5.0どうしてこんなに面白いんだろう?!

2024年4月11日
PCから投稿
鑑賞方法:映画館

笑える

楽しい

1968年7月14日、この日「続夕陽のガンマン」と「サムライ」を観なかったら、私は50年以上映画ファンであり続ける事はなかったかも知れない。自分史の中でそういう位置を占めているのだ。

4月10日(水) 新宿ピカデリーで「続夕陽のガンマン 地獄の決斗」(4K)を。
英題は「The good,The bad,and The ugly」
The good(ブロンディ)はクリント・イーストウッド、The bad(エンジェル・アイズ)はリー・バン・クリーフ、The ugly(テュコ)はイーライ・ウォラックである。

まず、この映画を面白くしているのはイーライ・ウォラックの存在である。悪党なのに憎めない、笑わせてくれる愛すべき(?)キャラクターを演じている。
1968年にこの映画を観た時の字幕は高瀬鎮夫氏である。氏は、当時多くの映画字幕を担当していて、コロンビア映画は大田国夫、ヨーロッパ映画は清水俊二、残りのアメリカ映画は高瀬鎮夫というのが当時の私のイメージであった(実際、現在とは公開本数が違うとはいえ、全盛期には公開映画の7割を高瀬氏が担当したと言われている)。
氏の字幕は意訳が多いのだが、本作で氏が付けた字幕がThe ugly=イジけた野郎、である。善玉、悪玉、卑劣漢などのありきたりの訳でないのが良かったね。(今回の字幕は善玉、悪玉、卑劣漢だった)
ちなみにThe good=ちょっとイイ男、The bad=グッと悪い男、であった。

映画の冒頭でテュコを襲った3人組の一人が生き残って、映画の中盤でテュコを発見して入浴中に襲って来るが、圧倒的優位な態勢なのに能書き垂れ過ぎてテュコに射殺される。敵を倒したテュコ曰く「ムダに喋っているヒマがあったら撃て」ゴルゴ13か、お前は。
銃器店で銃を選ぶ時も、複数の銃を分解してバレルとシリンダーの最良の組合わせを選ぶこだわりをみせる(銃はレミントン・ネービーリボルバー)。そして試射、テュコは射撃の腕前も凄い所を見せる。こういった所を丁寧に描いているから上映時間が長くなるのだ。
テュコは橋を爆破に行く前に銃に弾込めをしている。(これがラストの決斗の伏線になっている)

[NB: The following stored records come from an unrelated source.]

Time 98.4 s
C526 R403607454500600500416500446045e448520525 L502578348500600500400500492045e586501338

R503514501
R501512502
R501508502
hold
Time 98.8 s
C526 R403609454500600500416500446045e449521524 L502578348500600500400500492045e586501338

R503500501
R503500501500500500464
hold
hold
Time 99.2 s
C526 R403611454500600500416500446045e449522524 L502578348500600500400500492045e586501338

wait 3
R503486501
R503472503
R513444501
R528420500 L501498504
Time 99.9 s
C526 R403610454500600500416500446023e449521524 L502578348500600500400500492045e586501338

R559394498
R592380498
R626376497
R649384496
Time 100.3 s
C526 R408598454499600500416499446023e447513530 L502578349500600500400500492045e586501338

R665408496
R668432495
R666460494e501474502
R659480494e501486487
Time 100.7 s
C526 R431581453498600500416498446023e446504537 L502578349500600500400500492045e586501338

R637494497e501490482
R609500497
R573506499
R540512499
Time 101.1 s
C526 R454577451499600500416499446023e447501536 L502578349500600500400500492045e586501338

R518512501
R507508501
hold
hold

再三、南軍、北軍の負傷した兵士の姿が捉えられる。橋を爆破する事によって橋を巡って戦闘していた両軍を撤退させて死傷者をこれ以上出さないと言う大義のもと(オッペンハイマーみたい)にブロンディとテュコは橋を爆破する。(本当は金貨の隠し場所に近づくためなんだけど)
この橋の爆破シーン、カメラを回す前に爆薬のスイッチを押して爆破してしまい、スペイン軍が急遽橋を架け直してから撮影したと言うのを後で知った。
橋を爆破した後、二人は朝まで塹壕でじっとしている。ブロンディはテュコを蹴り起こす(これもラストの伏線の一つだ)。
川を超えた所で重症の南軍兵士に出会い、ブロンディは葉巻を吸わせてやると兵士は事切れる。ブロンディは自分のコートを掛けてやり、変わりにそこにあるポンチョを持ち帰る。(これがクリントのポンチョスタイルの原点となる)

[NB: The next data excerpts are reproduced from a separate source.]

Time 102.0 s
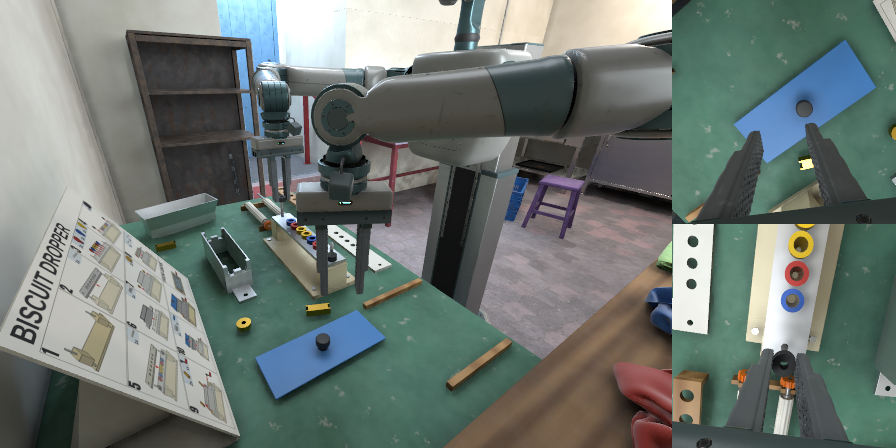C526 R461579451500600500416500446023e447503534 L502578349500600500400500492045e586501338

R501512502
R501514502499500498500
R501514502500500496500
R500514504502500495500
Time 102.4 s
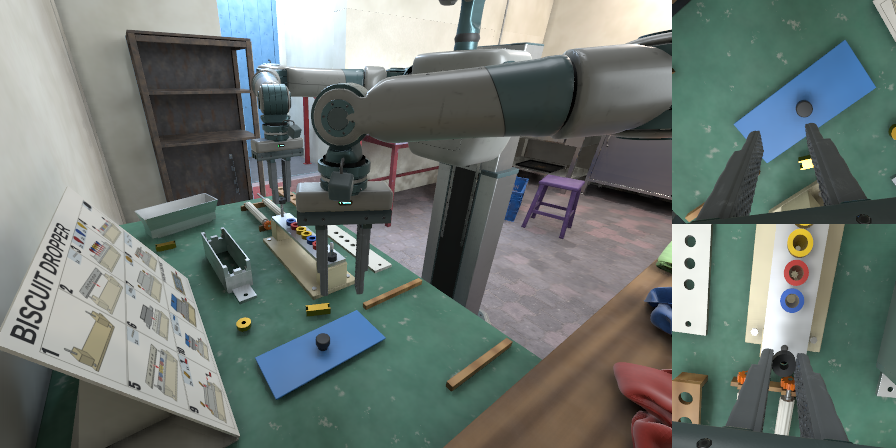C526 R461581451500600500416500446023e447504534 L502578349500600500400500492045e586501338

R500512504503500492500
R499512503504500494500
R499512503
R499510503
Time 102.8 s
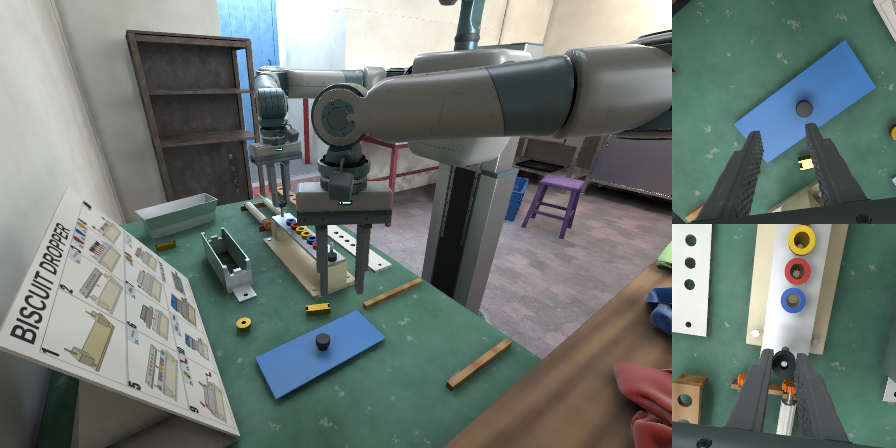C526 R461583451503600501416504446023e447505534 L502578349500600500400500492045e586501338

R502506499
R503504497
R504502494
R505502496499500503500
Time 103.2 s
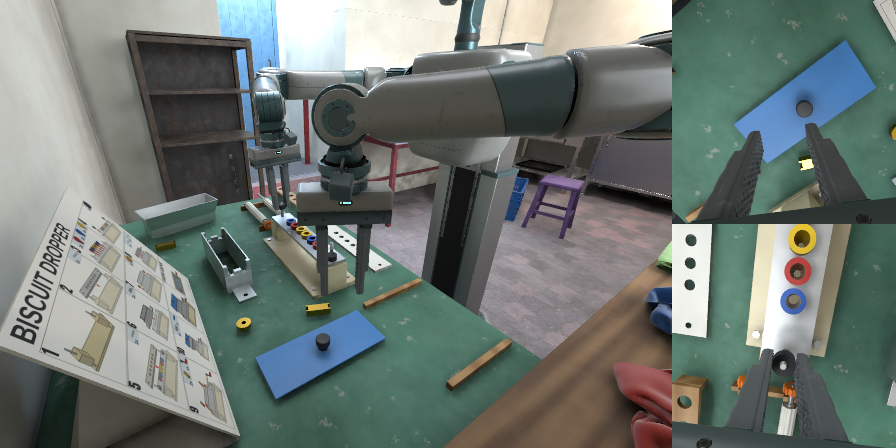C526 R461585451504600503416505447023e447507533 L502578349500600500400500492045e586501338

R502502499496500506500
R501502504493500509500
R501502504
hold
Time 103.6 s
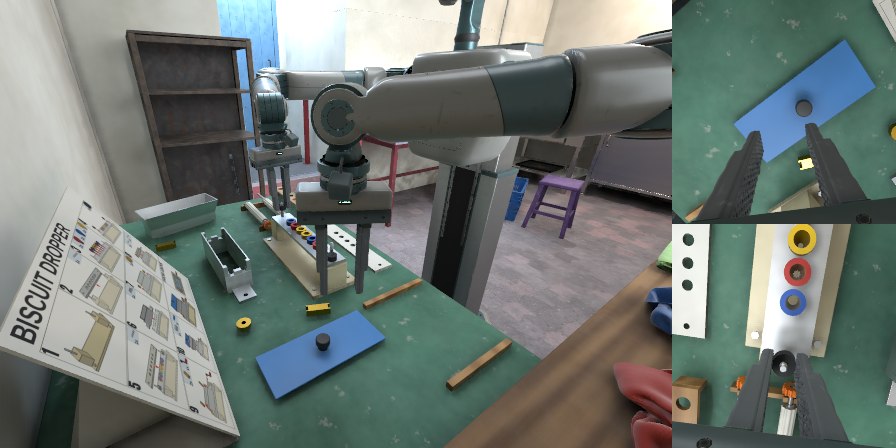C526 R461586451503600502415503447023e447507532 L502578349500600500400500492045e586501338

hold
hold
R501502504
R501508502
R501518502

クリント・イーストウッドは、西部劇の時にいつも同じホルスター(ガンベルト)を使っている。「荒野の用心棒」「夕陽のガンマン」と同じホルスターを「続夕陽のガンマン」でも使っている。(確か「シノーラ」でも使っていた)
だが、本当はこれはおかしいのだ。何故なら前2作では使っている銃が(多分)コルト・ピースメーカーだが、「続夕陽のガンマン」ではレミントン・アーミーリボルバーなので、バレル(銃身)の長さも違うためホルスターは違って当然なのである(早撃ち出来ないよ)。また、銃の種類が違ってもグリップは同じ銀の蛇が蜷局を巻いた物を使っている。閑話休題。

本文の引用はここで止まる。